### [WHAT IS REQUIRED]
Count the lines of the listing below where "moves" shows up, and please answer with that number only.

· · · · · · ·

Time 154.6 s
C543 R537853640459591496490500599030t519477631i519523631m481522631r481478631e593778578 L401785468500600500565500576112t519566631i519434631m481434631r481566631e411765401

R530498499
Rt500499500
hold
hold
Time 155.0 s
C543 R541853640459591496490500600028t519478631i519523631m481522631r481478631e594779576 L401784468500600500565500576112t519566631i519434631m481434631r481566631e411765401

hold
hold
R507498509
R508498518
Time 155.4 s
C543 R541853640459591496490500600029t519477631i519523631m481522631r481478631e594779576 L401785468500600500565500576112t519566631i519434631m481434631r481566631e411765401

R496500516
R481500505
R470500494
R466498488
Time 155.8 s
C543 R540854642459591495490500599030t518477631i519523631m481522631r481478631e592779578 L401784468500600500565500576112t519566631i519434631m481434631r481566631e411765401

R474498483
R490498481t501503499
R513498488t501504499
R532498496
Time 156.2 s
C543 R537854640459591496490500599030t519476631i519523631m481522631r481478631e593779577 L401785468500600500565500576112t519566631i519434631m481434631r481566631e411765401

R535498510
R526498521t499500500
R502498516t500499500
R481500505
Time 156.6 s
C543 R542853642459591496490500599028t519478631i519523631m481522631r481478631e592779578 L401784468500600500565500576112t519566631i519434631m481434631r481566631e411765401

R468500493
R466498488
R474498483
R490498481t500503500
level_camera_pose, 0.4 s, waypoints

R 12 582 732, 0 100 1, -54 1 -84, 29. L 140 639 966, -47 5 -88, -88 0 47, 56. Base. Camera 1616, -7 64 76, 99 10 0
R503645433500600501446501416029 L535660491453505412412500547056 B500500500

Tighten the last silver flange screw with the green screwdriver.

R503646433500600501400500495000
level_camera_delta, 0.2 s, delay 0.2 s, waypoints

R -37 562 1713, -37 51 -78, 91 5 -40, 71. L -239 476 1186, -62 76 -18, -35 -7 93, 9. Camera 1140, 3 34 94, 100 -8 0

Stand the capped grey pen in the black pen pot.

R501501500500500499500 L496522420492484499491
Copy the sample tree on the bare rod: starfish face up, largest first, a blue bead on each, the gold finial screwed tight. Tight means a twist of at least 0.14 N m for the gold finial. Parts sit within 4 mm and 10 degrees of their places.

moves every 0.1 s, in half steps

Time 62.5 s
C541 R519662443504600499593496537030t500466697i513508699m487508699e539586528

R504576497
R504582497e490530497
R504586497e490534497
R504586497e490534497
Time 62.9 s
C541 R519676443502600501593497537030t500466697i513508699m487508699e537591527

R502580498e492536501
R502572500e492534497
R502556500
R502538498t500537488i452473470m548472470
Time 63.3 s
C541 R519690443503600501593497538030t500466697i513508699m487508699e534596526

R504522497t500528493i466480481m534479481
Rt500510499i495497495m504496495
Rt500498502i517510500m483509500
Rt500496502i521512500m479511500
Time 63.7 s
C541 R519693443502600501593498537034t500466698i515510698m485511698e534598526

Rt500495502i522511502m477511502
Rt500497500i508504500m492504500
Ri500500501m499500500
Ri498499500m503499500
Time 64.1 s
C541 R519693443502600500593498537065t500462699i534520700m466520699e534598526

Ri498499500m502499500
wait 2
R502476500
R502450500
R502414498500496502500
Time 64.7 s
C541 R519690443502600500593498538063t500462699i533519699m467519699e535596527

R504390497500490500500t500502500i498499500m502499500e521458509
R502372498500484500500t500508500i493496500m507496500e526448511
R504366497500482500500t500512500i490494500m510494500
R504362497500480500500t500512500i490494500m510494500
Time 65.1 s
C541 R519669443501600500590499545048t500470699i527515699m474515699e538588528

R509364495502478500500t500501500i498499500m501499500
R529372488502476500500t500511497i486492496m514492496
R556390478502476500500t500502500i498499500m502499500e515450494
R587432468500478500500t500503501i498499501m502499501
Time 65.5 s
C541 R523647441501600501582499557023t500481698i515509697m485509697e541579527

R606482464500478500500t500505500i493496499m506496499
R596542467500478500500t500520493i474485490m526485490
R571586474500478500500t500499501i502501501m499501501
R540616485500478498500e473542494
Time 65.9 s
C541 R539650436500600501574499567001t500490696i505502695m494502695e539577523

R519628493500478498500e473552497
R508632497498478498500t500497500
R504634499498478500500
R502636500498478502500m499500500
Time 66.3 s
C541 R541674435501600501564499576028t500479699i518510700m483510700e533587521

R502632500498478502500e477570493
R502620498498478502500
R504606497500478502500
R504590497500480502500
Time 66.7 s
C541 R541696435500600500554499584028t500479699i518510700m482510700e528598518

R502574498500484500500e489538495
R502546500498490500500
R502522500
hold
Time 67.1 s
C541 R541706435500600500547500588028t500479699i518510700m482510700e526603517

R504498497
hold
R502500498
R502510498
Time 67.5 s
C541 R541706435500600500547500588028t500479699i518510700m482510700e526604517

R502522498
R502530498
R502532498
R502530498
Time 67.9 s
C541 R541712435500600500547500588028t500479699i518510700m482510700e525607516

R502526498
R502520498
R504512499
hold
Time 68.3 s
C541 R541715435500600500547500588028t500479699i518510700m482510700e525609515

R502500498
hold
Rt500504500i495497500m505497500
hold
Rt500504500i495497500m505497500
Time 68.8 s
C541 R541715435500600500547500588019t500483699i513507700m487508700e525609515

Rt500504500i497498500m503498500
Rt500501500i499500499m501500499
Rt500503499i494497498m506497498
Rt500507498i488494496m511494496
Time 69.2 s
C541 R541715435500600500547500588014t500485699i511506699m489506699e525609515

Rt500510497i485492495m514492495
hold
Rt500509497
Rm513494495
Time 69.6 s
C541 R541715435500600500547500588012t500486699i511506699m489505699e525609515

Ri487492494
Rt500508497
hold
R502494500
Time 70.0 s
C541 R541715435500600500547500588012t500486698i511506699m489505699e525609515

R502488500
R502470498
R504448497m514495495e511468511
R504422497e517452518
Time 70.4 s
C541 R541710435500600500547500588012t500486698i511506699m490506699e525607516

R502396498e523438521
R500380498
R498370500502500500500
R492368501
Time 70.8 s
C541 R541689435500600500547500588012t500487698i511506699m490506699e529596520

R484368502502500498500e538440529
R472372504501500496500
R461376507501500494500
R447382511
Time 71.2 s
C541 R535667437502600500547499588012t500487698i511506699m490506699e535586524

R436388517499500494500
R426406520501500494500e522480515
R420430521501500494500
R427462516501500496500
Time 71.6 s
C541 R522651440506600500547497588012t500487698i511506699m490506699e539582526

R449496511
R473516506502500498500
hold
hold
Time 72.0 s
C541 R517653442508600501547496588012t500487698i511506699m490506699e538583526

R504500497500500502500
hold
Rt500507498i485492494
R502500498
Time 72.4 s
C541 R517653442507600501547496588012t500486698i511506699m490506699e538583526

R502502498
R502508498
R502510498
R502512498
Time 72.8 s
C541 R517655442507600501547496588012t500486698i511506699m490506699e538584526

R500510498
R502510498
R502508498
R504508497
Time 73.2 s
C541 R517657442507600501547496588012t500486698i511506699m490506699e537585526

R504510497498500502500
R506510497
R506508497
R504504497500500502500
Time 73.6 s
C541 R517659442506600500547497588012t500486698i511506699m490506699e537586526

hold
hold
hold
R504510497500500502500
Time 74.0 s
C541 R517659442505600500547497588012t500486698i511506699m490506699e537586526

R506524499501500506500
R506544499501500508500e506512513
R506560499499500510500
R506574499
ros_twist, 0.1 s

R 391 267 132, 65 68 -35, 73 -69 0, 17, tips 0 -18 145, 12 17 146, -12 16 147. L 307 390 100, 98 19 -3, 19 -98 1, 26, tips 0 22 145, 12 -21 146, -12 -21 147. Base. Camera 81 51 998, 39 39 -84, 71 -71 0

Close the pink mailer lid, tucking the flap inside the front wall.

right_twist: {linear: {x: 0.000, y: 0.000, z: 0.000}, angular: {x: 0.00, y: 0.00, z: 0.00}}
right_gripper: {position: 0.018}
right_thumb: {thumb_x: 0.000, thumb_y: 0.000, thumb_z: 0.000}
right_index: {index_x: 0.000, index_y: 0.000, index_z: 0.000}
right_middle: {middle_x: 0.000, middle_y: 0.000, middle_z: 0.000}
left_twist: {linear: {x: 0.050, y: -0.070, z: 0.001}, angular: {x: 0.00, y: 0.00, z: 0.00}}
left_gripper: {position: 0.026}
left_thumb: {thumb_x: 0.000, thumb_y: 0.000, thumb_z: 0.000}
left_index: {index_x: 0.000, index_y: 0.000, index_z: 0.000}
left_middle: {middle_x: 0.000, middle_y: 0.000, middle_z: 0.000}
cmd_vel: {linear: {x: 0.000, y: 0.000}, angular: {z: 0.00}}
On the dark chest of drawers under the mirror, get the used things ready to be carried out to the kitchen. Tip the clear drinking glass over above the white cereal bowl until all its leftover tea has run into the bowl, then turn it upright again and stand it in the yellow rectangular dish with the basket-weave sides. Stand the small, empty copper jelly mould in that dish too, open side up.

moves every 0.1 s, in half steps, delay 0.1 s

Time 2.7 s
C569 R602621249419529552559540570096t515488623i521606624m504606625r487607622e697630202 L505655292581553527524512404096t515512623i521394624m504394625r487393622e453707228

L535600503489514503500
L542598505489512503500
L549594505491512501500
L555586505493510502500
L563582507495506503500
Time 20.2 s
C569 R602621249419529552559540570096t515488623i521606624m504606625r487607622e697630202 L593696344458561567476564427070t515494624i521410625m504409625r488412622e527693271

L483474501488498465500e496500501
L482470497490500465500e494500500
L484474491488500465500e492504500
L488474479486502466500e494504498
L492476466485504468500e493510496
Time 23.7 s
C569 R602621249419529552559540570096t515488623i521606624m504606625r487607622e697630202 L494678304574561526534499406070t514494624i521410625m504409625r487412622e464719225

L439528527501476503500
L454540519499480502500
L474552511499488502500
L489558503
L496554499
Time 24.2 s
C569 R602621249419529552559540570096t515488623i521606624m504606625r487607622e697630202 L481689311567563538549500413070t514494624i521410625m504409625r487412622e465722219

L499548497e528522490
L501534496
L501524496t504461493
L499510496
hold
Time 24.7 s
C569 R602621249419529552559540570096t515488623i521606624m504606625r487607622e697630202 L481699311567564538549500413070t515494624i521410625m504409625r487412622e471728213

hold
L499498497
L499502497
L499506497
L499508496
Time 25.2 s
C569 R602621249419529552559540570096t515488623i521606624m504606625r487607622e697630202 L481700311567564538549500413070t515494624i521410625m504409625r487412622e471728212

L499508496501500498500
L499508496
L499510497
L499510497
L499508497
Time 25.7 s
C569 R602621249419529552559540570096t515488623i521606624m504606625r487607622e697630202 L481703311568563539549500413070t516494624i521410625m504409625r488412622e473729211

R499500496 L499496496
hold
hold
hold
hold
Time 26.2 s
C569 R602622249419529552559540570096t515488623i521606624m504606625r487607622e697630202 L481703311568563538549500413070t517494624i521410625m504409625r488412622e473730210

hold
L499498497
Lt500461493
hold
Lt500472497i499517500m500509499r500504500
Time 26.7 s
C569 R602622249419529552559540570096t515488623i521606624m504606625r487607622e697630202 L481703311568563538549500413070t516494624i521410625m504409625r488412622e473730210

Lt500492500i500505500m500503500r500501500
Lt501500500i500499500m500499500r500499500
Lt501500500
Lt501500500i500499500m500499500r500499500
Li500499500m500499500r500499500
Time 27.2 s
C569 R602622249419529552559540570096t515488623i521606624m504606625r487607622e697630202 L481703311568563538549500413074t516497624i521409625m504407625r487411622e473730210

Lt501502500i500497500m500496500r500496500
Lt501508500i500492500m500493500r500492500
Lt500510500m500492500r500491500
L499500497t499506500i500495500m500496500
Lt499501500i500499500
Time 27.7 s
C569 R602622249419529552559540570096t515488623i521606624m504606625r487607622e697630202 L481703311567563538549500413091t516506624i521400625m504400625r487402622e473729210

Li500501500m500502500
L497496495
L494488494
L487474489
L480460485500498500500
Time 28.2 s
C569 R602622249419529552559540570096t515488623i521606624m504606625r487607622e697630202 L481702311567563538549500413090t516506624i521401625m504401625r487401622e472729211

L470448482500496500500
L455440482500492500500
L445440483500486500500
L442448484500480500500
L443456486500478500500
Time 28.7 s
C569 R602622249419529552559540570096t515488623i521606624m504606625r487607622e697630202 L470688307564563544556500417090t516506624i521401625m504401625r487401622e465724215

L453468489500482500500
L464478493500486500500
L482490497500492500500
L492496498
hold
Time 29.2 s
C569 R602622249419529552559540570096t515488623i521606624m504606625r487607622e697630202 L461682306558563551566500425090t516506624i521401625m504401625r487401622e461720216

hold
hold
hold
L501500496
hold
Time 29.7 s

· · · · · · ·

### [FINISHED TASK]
2